西河技術経営塾 実践経営スクール・基礎コース 2期生

西河技術経営塾・2期生募集

次世代の日本型技術経営を若手塾生とともに学び、社会に役立つビジネスを創生する

- 平成26年(2014年)10月開講-

  • □ 変革の時代、第2創業しないと生き残れない
  • □ 基本的な経営の基礎知識の修得と創造力の鍛錬を培う
  • □ 会計数値を使って戦略を構築し、市場との対話に基づくマーケティングを演習する

西河技術経営塾の5つの特長

  • 日本型技術経営研究の成果を学ぶ
  • 実践的思考、変革的思考を塾生参加型で育成する
  • 働きながら学び、学んだことをすぐビジネスに生かす
  • 誠実な若手の技術経営人財を育成する
  • 定員10名程度の少数精鋭教育

開講の背景

技術経営人財育成事業

実践経営スクール・基礎コースは、若手経営者向けに基本的な経営の基礎知識の修得と創生力の鍛錬を行う技術経営に関するビジネススクールです。

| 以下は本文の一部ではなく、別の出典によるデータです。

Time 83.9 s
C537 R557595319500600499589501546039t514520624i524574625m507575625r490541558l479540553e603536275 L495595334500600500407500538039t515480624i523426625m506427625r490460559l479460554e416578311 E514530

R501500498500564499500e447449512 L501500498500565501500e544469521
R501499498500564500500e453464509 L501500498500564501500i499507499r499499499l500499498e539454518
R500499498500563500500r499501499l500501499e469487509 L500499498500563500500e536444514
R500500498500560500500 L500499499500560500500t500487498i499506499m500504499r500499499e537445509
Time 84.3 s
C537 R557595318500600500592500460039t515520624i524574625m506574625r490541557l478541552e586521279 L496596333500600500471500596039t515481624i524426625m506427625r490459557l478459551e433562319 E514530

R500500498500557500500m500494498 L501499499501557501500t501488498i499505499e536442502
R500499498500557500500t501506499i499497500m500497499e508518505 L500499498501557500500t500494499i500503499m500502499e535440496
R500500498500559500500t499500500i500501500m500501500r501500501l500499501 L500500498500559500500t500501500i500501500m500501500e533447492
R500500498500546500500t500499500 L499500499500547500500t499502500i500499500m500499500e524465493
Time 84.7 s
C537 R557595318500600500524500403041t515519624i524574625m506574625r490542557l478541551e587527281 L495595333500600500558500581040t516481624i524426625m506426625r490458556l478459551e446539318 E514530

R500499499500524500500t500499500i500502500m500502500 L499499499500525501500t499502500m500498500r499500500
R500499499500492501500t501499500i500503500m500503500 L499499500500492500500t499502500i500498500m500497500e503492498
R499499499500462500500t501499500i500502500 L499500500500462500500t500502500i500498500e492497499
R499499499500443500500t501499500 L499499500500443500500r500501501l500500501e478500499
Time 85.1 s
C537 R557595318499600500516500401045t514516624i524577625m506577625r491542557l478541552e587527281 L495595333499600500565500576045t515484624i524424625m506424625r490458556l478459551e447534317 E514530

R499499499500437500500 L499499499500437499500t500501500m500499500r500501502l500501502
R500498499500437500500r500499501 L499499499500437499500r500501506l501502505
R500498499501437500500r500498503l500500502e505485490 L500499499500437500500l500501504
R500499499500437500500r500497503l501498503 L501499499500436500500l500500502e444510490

中小企業の経営者の中には、若くして社長や経営の幹部として活躍されている方も多くいます。社長に就任したものの色々な事情で時間を掛けて実践的な経営経験をすることが出来なかったり、ビジネススクールに行くにしても、適当な実践型の技術経営人財育成の場が無いなどで困っている方がいます。技術経営者の育成といっても技術者だけを対象にしたビジネススクールではありません、技術者をいかに使うか、いかにマネジメントするかを学びます。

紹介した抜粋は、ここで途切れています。